“Half of what I say is meaningless
But I say it just to reach you,
Julia”
The Beatles, em Julia
But I say it just to reach you,
Julia”
The Beatles, em Julia
II
Era uma tarde de sábado de fim de inverno. As flores dos pés de ipê enfeitavam o caminho. Pisávamos sobre o meio fio da calçada com sapatos atentos para desviarmos das cores ora amarela, ora roxa e branca que embelezavam o chão. A temperatura caia devagar como nossos passos a caminhar até a estação do metrô.
Meu amigo Lucio e eu íamos recepcionar algumas pessoas do fã clube “Metal Contra as Nuvens” da Legião Urbana em retribuição a festa que havíamos visitado como convidados especiais. Nada podia ser mais pueril do que um intercâmbio de fã clubes da mesma banda. Uma década antes e um encontro assim seria um ato político. Em nossas cabeças política era debater sentimentos em letras de canções.
Contornamos a última curva em direção ao metrô, paro por meio segundo e recolho uma flor caída sobre o asfalto, olho para a entrada da estação e penso se ela também estaria entre os convidados daquela tarde.
Avistamos o grupo pelas estampas inconfundíveis das camisetas. Apesar do vento frio que percorria o interior da estação, os agasalhos ficavam abertos para exposição de um tipo raro de orgulho que carregávamos no peito.
Eles também nos reconhecem e se aproximam. Um grupo de cinco pessoas e apenas uma menina. Repasso com pressa as cortesias masculinas. Ignoro os rostos com qualquer sinal de pêlos. Só tenho olhos para a moça que protegia as mãos nos bolsos do casaco jeans não abotoado. Um sorriso gentil de que eu já te conheço é lançado. Largo os olhos no movimento ligeiro de seu corpo em minha direção, e com apenas uma das mãos, apóia meu rosto contra suas bochechas rosadas.
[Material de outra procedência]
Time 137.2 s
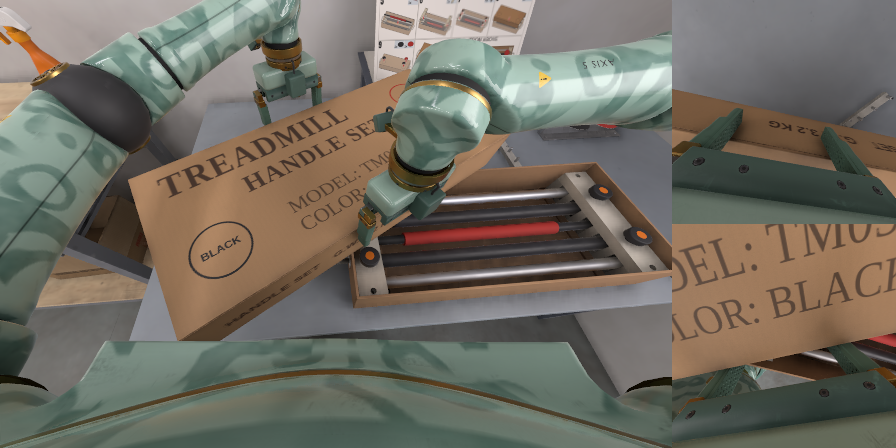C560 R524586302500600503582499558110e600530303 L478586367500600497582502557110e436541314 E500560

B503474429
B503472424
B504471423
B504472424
Era ela, a menina da bandeira, agora como visitante. Rapidamente aprendo seu nome. Tudo fica mais fácil quando se conhece a palavra que se designa uma pessoa.
- Oi!; desculpe a mão gelada, é onde costumo sentir mais frio. Diz retornando os dedos para o bolso do casaco e encolhendo o queixo.
- Não se preocupe, o apartamento é aqui perto. Logo você se sentirá melhor. Apesar de que lá faz muito frio também, talvez você precise de mais uma blusa.
- Talvez eu aceite um par de luvas! Replica mordendo o lábio inferior, inclinando a cabeça levemente sobre o ombro esquerdo.
O vento da estação rente aos meus cílios é um silêncio revelador. Ao contrario das mãos dela, as minhas suam. Se ela precisa de mais agasalho, eu posso doar o meu. Diferente do combinado, sinto vontade de mandar todos embora: seus amigos, meu amigo e todas as outras pessoas que nos esperavam no apartamento. Queria aquela tarde para saber bem mais do que apenas seu nome. Queria bem mais do que dividir nossa experiência de shows. Queria bem mais do que a narrativa de algumas histórias. Queria lhe oferecer minha boca para aquecer seu corpo.
Eu quase que podia vê-la entrando sozinha no quarto e abrindo a segunda gaveta da direita, debaixo para cima do guarda roupas e escolhendo um par de meias. Quase que podia imaginá-la saindo do banheiro só de toalha e andando descalça pela sala para depois me pedir para aquecer seus pés. Quase que podia sentir a fragrância da paixão percorrer os braços dos meus óculos. Quase que ainda posso tocá-la só de pronunciar seu nome.
Maria Elisa. Nunca mais esqueci esse lindo nome.
Maria Elisa. Cabelos negros ondulados em contraste com a pele branca, lisa qual cerâmica a escorregar. Olhos de amêndoas descascadas, lânguidos e repuxados como a provocar um mistério entre o norte e o oriente. Lábios lascivos de exclamações invertidas a duvidar de sentidos e intenções. O grande prazer dos sentidos é não exigir razão.
Lembro agora que naquela tarde eu não tinha luvas para te emprestar, mas levaste minha blusa de lã e uma flor roxa contigo.
Agora sei por que sempre olho com carinho para todo pé de ipê que amanhece desagasalhado para minhas retinas.